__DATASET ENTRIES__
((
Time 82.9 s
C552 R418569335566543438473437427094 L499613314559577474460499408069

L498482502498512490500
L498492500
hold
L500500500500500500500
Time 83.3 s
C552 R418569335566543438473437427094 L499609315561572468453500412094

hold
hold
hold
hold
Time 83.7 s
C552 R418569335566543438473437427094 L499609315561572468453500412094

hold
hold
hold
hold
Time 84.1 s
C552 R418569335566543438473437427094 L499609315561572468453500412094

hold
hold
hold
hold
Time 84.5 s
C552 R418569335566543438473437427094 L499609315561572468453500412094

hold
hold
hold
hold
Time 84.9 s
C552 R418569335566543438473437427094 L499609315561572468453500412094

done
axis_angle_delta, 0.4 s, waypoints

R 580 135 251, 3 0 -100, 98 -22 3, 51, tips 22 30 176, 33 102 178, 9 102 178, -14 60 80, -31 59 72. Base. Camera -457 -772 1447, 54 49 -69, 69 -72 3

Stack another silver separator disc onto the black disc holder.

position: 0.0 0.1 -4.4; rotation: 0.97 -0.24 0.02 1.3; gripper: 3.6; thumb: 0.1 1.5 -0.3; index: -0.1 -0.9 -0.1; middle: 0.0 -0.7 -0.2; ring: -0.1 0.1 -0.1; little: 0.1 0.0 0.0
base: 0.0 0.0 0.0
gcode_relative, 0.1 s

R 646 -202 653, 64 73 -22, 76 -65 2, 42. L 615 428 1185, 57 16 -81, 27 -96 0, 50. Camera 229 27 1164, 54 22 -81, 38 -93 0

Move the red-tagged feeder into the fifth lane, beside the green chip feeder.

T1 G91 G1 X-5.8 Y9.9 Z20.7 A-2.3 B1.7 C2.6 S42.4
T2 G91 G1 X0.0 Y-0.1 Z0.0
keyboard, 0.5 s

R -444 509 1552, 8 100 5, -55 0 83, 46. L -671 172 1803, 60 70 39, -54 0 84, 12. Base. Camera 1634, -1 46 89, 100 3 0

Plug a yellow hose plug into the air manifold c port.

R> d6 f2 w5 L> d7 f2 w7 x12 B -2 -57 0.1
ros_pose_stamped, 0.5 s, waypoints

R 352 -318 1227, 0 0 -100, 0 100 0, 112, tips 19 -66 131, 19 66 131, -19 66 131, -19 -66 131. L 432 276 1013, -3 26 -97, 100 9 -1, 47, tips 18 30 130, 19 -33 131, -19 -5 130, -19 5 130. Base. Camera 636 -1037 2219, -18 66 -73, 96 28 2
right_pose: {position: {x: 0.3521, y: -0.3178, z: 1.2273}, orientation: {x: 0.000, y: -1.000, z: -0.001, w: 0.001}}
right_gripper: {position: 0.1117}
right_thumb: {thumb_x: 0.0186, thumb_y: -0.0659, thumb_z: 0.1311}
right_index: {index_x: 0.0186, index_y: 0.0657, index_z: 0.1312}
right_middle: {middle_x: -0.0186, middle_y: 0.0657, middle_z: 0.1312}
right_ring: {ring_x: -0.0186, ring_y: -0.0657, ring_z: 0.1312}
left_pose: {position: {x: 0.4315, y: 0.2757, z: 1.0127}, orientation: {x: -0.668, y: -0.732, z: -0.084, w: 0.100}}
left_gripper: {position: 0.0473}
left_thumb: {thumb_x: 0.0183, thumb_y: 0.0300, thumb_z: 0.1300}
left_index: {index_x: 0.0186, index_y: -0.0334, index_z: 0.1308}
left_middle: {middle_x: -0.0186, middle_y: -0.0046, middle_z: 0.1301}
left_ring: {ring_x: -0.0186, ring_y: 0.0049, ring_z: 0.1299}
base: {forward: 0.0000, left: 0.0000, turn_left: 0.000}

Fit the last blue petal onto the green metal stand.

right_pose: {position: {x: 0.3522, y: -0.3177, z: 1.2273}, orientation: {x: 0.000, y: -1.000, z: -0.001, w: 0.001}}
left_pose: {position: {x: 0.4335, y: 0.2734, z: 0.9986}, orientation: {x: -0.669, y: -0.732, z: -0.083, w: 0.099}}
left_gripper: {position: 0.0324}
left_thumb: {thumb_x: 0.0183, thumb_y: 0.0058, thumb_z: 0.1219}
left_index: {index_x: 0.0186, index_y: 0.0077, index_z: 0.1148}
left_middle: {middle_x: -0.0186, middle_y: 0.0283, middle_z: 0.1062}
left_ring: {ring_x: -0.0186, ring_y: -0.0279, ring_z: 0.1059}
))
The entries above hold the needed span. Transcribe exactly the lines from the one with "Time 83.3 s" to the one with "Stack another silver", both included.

Time 83.3 s
C552 R418569335566543438473437427094 L499609315561572468453500412094

hold
hold
hold
hold
Time 83.7 s
C552 R418569335566543438473437427094 L499609315561572468453500412094

hold
hold
hold
hold
Time 84.1 s
C552 R418569335566543438473437427094 L499609315561572468453500412094

hold
hold
hold
hold
Time 84.5 s
C552 R418569335566543438473437427094 L499609315561572468453500412094

hold
hold
hold
hold
Time 84.9 s
C552 R418569335566543438473437427094 L499609315561572468453500412094

done
axis_angle_delta, 0.4 s, waypoints

R 580 135 251, 3 0 -100, 98 -22 3, 51, tips 22 30 176, 33 102 178, 9 102 178, -14 60 80, -31 59 72. Base. Camera -457 -772 1447, 54 49 -69, 69 -72 3

Stack another silver separator disc onto the black disc holder.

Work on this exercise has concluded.